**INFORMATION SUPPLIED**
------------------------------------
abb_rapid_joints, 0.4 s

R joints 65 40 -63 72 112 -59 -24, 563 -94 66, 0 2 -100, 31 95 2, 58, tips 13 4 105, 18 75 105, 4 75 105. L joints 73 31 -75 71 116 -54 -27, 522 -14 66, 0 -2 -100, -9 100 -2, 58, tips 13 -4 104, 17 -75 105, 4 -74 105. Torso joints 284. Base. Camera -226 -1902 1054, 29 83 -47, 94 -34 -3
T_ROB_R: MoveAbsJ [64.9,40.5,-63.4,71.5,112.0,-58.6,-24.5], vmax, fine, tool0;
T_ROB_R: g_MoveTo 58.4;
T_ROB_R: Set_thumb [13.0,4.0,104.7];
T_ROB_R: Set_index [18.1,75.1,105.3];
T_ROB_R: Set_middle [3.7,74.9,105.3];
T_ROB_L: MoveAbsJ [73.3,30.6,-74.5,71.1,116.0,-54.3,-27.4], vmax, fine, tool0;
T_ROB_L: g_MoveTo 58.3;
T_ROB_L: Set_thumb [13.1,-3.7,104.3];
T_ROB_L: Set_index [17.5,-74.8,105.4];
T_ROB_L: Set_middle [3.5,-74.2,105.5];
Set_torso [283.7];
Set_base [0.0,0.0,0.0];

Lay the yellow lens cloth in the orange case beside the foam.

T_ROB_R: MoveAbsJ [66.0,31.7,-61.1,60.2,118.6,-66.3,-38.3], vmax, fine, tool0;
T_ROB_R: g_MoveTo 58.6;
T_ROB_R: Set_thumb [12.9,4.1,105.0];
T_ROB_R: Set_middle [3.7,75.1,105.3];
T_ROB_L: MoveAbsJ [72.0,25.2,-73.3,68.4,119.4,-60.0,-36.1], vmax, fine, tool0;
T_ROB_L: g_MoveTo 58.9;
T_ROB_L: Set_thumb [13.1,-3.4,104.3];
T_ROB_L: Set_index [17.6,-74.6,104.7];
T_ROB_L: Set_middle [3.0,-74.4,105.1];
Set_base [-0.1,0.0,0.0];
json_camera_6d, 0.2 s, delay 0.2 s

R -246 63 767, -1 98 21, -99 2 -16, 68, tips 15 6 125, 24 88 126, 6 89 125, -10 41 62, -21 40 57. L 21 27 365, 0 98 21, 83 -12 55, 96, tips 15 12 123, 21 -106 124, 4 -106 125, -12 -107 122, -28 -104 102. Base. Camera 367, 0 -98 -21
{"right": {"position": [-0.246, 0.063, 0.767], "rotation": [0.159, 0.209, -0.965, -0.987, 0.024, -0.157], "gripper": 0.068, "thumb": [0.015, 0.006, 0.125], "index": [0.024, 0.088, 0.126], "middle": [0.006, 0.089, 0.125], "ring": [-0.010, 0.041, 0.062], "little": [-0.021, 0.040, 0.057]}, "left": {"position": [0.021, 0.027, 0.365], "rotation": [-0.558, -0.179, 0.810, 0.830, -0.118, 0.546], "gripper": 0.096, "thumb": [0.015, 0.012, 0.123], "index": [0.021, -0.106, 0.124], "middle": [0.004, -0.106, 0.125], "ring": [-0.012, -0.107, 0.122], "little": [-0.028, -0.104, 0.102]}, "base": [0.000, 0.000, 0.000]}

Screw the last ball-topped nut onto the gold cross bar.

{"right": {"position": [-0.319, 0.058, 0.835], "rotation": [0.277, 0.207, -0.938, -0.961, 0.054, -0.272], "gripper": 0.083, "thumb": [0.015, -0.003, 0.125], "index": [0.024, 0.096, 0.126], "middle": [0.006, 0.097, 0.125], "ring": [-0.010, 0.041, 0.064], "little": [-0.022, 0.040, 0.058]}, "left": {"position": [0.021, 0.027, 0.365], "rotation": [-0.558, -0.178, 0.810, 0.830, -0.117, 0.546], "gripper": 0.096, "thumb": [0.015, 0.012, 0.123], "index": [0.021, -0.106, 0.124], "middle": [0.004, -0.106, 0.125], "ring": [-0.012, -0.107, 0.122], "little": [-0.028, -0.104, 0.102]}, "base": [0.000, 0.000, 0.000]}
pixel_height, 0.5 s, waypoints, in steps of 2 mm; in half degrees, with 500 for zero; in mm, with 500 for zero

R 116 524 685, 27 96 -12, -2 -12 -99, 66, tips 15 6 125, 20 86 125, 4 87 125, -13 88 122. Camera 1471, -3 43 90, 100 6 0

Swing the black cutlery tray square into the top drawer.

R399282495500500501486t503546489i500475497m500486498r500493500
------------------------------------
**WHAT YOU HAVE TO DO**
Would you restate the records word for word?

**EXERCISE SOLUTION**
abb_rapid_joints, 0.4 s

R joints 65 40 -63 72 112 -59 -24, 563 -94 66, 0 2 -100, 31 95 2, 58, tips 13 4 105, 18 75 105, 4 75 105. L joints 73 31 -75 71 116 -54 -27, 522 -14 66, 0 -2 -100, -9 100 -2, 58, tips 13 -4 104, 17 -75 105, 4 -74 105. Torso joints 284. Base. Camera -226 -1902 1054, 29 83 -47, 94 -34 -3
T_ROB_R: MoveAbsJ [64.9,40.5,-63.4,71.5,112.0,-58.6,-24.5], vmax, fine, tool0;
T_ROB_R: g_MoveTo 58.4;
T_ROB_R: Set_thumb [13.0,4.0,104.7];
T_ROB_R: Set_index [18.1,75.1,105.3];
T_ROB_R: Set_middle [3.7,74.9,105.3];
T_ROB_L: MoveAbsJ [73.3,30.6,-74.5,71.1,116.0,-54.3,-27.4], vmax, fine, tool0;
T_ROB_L: g_MoveTo 58.3;
T_ROB_L: Set_thumb [13.1,-3.7,104.3];
T_ROB_L: Set_index [17.5,-74.8,105.4];
T_ROB_L: Set_middle [3.5,-74.2,105.5];
Set_torso [283.7];
Set_base [0.0,0.0,0.0];

Lay the yellow lens cloth in the orange case beside the foam.

T_ROB_R: MoveAbsJ [66.0,31.7,-61.1,60.2,118.6,-66.3,-38.3], vmax, fine, tool0;
T_ROB_R: g_MoveTo 58.6;
T_ROB_R: Set_thumb [12.9,4.1,105.0];
T_ROB_R: Set_middle [3.7,75.1,105.3];
T_ROB_L: MoveAbsJ [72.0,25.2,-73.3,68.4,119.4,-60.0,-36.1], vmax, fine, tool0;
T_ROB_L: g_MoveTo 58.9;
T_ROB_L: Set_thumb [13.1,-3.4,104.3];
T_ROB_L: Set_index [17.6,-74.6,104.7];
T_ROB_L: Set_middle [3.0,-74.4,105.1];
Set_base [-0.1,0.0,0.0];
json_camera_6d, 0.2 s, delay 0.2 s

R -246 63 767, -1 98 21, -99 2 -16, 68, tips 15 6 125, 24 88 126, 6 89 125, -10 41 62, -21 40 57. L 21 27 365, 0 98 21, 83 -12 55, 96, tips 15 12 123, 21 -106 124, 4 -106 125, -12 -107 122, -28 -104 102. Base. Camera 367, 0 -98 -21
{"right": {"position": [-0.246, 0.063, 0.767], "rotation": [0.159, 0.209, -0.965, -0.987, 0.024, -0.157], "gripper": 0.068, "thumb": [0.015, 0.006, 0.125], "index": [0.024, 0.088, 0.126], "middle": [0.006, 0.089, 0.125], "ring": [-0.010, 0.041, 0.062], "little": [-0.021, 0.040, 0.057]}, "left": {"position": [0.021, 0.027, 0.365], "rotation": [-0.558, -0.179, 0.810, 0.830, -0.118, 0.546], "gripper": 0.096, "thumb": [0.015, 0.012, 0.123], "index": [0.021, -0.106, 0.124], "middle": [0.004, -0.106, 0.125], "ring": [-0.012, -0.107, 0.122], "little": [-0.028, -0.104, 0.102]}, "base": [0.000, 0.000, 0.000]}

Screw the last ball-topped nut onto the gold cross bar.

{"right": {"position": [-0.319, 0.058, 0.835], "rotation": [0.277, 0.207, -0.938, -0.961, 0.054, -0.272], "gripper": 0.083, "thumb": [0.015, -0.003, 0.125], "index": [0.024, 0.096, 0.126], "middle": [0.006, 0.097, 0.125], "ring": [-0.010, 0.041, 0.064], "little": [-0.022, 0.040, 0.058]}, "left": {"position": [0.021, 0.027, 0.365], "rotation": [-0.558, -0.178, 0.810, 0.830, -0.117, 0.546], "gripper": 0.096, "thumb": [0.015, 0.012, 0.123], "index": [0.021, -0.106, 0.124], "middle": [0.004, -0.106, 0.125], "ring": [-0.012, -0.107, 0.122], "little": [-0.028, -0.104, 0.102]}, "base": [0.000, 0.000, 0.000]}
pixel_height, 0.5 s, waypoints, in steps of 2 mm; in half degrees, with 500 for zero; in mm, with 500 for zero

R 116 524 685, 27 96 -12, -2 -12 -99, 66, tips 15 6 125, 20 86 125, 4 87 125, -13 88 122. Camera 1471, -3 43 90, 100 6 0

Swing the black cutlery tray square into the top drawer.

R399282495500500501486t503546489i500475497m500486498r500493500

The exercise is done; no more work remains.